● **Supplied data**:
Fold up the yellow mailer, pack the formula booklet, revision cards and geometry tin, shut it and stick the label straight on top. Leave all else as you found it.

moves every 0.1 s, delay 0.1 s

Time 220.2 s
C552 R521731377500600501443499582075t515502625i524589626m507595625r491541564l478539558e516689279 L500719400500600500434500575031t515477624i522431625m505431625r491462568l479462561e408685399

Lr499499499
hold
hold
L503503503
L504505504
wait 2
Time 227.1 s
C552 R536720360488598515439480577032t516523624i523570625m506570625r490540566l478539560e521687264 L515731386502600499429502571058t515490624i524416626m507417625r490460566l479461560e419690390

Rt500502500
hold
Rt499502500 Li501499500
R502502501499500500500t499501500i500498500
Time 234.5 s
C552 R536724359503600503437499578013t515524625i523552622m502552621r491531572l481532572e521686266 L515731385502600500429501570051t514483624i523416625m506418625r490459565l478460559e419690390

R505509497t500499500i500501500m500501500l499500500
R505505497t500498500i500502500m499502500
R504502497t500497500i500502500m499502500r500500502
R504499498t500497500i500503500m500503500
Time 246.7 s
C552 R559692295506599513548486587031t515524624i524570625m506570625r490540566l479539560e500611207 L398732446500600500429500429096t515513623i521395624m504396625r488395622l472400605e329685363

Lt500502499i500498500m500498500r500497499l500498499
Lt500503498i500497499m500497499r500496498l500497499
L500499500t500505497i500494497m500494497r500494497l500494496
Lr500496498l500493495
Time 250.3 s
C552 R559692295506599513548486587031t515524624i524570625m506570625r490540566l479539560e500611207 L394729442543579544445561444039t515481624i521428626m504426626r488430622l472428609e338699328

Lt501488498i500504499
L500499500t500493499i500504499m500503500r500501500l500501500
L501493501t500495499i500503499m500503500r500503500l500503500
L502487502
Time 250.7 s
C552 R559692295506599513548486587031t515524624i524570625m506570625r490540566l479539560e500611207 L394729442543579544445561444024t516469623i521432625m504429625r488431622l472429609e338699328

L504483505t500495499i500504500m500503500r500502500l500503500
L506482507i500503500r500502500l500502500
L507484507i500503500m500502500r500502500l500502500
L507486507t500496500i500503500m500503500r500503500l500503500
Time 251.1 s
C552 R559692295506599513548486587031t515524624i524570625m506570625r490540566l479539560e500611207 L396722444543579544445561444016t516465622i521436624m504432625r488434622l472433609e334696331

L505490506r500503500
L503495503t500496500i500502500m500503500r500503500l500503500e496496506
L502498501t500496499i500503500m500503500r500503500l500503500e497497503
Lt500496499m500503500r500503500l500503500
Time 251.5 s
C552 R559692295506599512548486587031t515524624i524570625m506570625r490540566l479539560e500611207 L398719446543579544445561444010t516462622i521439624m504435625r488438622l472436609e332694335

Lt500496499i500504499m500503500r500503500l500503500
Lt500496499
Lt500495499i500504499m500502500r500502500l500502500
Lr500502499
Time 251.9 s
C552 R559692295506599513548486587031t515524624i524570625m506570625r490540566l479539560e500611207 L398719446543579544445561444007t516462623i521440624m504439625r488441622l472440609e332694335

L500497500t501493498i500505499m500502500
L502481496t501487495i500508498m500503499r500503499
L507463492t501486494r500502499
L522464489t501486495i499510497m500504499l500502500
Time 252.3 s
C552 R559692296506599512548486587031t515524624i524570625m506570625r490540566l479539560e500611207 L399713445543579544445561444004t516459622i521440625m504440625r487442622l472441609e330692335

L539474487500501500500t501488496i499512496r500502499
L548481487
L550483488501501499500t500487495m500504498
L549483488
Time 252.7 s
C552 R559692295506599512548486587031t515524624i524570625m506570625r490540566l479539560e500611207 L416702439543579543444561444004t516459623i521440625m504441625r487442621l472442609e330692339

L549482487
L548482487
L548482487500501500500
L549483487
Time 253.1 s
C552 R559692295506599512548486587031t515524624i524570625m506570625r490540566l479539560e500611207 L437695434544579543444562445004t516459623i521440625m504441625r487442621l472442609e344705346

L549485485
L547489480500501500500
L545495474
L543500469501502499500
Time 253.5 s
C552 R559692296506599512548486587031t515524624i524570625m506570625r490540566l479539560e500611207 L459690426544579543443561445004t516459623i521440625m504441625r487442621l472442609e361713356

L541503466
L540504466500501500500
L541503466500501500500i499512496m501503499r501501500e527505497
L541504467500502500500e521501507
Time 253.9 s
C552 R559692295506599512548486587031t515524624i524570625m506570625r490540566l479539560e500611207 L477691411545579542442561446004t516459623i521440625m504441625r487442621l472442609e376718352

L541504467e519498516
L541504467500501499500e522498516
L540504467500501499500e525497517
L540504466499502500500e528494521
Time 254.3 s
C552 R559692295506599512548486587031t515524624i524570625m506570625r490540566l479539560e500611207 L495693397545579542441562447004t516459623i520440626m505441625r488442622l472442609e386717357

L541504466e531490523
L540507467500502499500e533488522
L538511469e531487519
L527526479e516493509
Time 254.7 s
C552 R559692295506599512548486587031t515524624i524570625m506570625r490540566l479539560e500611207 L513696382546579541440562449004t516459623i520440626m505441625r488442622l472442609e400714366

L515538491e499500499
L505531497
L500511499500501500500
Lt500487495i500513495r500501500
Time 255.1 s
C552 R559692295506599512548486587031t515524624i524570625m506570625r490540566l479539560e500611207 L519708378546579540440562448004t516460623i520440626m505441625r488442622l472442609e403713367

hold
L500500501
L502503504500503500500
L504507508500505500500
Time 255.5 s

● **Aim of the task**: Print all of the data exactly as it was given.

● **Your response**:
Fold up the yellow mailer, pack the formula booklet, revision cards and geometry tin, shut it and stick the label straight on top. Leave all else as you found it.

moves every 0.1 s, delay 0.1 s

Time 220.2 s
C552 R521731377500600501443499582075t515502625i524589626m507595625r491541564l478539558e516689279 L500719400500600500434500575031t515477624i522431625m505431625r491462568l479462561e408685399

Lr499499499
hold
hold
L503503503
L504505504
wait 2
Time 227.1 s
C552 R536720360488598515439480577032t516523624i523570625m506570625r490540566l478539560e521687264 L515731386502600499429502571058t515490624i524416626m507417625r490460566l479461560e419690390

Rt500502500
hold
Rt499502500 Li501499500
R502502501499500500500t499501500i500498500
Time 234.5 s
C552 R536724359503600503437499578013t515524625i523552622m502552621r491531572l481532572e521686266 L515731385502600500429501570051t514483624i523416625m506418625r490459565l478460559e419690390

R505509497t500499500i500501500m500501500l499500500
R505505497t500498500i500502500m499502500
R504502497t500497500i500502500m499502500r500500502
R504499498t500497500i500503500m500503500
Time 246.7 s
C552 R559692295506599513548486587031t515524624i524570625m506570625r490540566l479539560e500611207 L398732446500600500429500429096t515513623i521395624m504396625r488395622l472400605e329685363

Lt500502499i500498500m500498500r500497499l500498499
Lt500503498i500497499m500497499r500496498l500497499
L500499500t500505497i500494497m500494497r500494497l500494496
Lr500496498l500493495
Time 250.3 s
C552 R559692295506599513548486587031t515524624i524570625m506570625r490540566l479539560e500611207 L394729442543579544445561444039t515481624i521428626m504426626r488430622l472428609e338699328

Lt501488498i500504499
L500499500t500493499i500504499m500503500r500501500l500501500
L501493501t500495499i500503499m500503500r500503500l500503500
L502487502
Time 250.7 s
C552 R559692295506599513548486587031t515524624i524570625m506570625r490540566l479539560e500611207 L394729442543579544445561444024t516469623i521432625m504429625r488431622l472429609e338699328

L504483505t500495499i500504500m500503500r500502500l500503500
L506482507i500503500r500502500l500502500
L507484507i500503500m500502500r500502500l500502500
L507486507t500496500i500503500m500503500r500503500l500503500
Time 251.1 s
C552 R559692295506599513548486587031t515524624i524570625m506570625r490540566l479539560e500611207 L396722444543579544445561444016t516465622i521436624m504432625r488434622l472433609e334696331

L505490506r500503500
L503495503t500496500i500502500m500503500r500503500l500503500e496496506
L502498501t500496499i500503500m500503500r500503500l500503500e497497503
Lt500496499m500503500r500503500l500503500
Time 251.5 s
C552 R559692295506599512548486587031t515524624i524570625m506570625r490540566l479539560e500611207 L398719446543579544445561444010t516462622i521439624m504435625r488438622l472436609e332694335

Lt500496499i500504499m500503500r500503500l500503500
Lt500496499
Lt500495499i500504499m500502500r500502500l500502500
Lr500502499
Time 251.9 s
C552 R559692295506599513548486587031t515524624i524570625m506570625r490540566l479539560e500611207 L398719446543579544445561444007t516462623i521440624m504439625r488441622l472440609e332694335

L500497500t501493498i500505499m500502500
L502481496t501487495i500508498m500503499r500503499
L507463492t501486494r500502499
L522464489t501486495i499510497m500504499l500502500
Time 252.3 s
C552 R559692296506599512548486587031t515524624i524570625m506570625r490540566l479539560e500611207 L399713445543579544445561444004t516459622i521440625m504440625r487442622l472441609e330692335

L539474487500501500500t501488496i499512496r500502499
L548481487
L550483488501501499500t500487495m500504498
L549483488
Time 252.7 s
C552 R559692295506599512548486587031t515524624i524570625m506570625r490540566l479539560e500611207 L416702439543579543444561444004t516459623i521440625m504441625r487442621l472442609e330692339

L549482487
L548482487
L548482487500501500500
L549483487
Time 253.1 s
C552 R559692295506599512548486587031t515524624i524570625m506570625r490540566l479539560e500611207 L437695434544579543444562445004t516459623i521440625m504441625r487442621l472442609e344705346

L549485485
L547489480500501500500
L545495474
L543500469501502499500
Time 253.5 s
C552 R559692296506599512548486587031t515524624i524570625m506570625r490540566l479539560e500611207 L459690426544579543443561445004t516459623i521440625m504441625r487442621l472442609e361713356

L541503466
L540504466500501500500
L541503466500501500500i499512496m501503499r501501500e527505497
L541504467500502500500e521501507
Time 253.9 s
C552 R559692295506599512548486587031t515524624i524570625m506570625r490540566l479539560e500611207 L477691411545579542442561446004t516459623i521440625m504441625r487442621l472442609e376718352

L541504467e519498516
L541504467500501499500e522498516
L540504467500501499500e525497517
L540504466499502500500e528494521
Time 254.3 s
C552 R559692295506599512548486587031t515524624i524570625m506570625r490540566l479539560e500611207 L495693397545579542441562447004t516459623i520440626m505441625r488442622l472442609e386717357

L541504466e531490523
L540507467500502499500e533488522
L538511469e531487519
L527526479e516493509
Time 254.7 s
C552 R559692295506599512548486587031t515524624i524570625m506570625r490540566l479539560e500611207 L513696382546579541440562449004t516459623i520440626m505441625r488442622l472442609e400714366

L515538491e499500499
L505531497
L500511499500501500500
Lt500487495i500513495r500501500
Time 255.1 s
C552 R559692295506599512548486587031t515524624i524570625m506570625r490540566l479539560e500611207 L519708378546579540440562448004t516460623i520440626m505441625r488442622l472442609e403713367

hold
L500500501
L502503504500503500500
L504507508500505500500
Time 255.5 s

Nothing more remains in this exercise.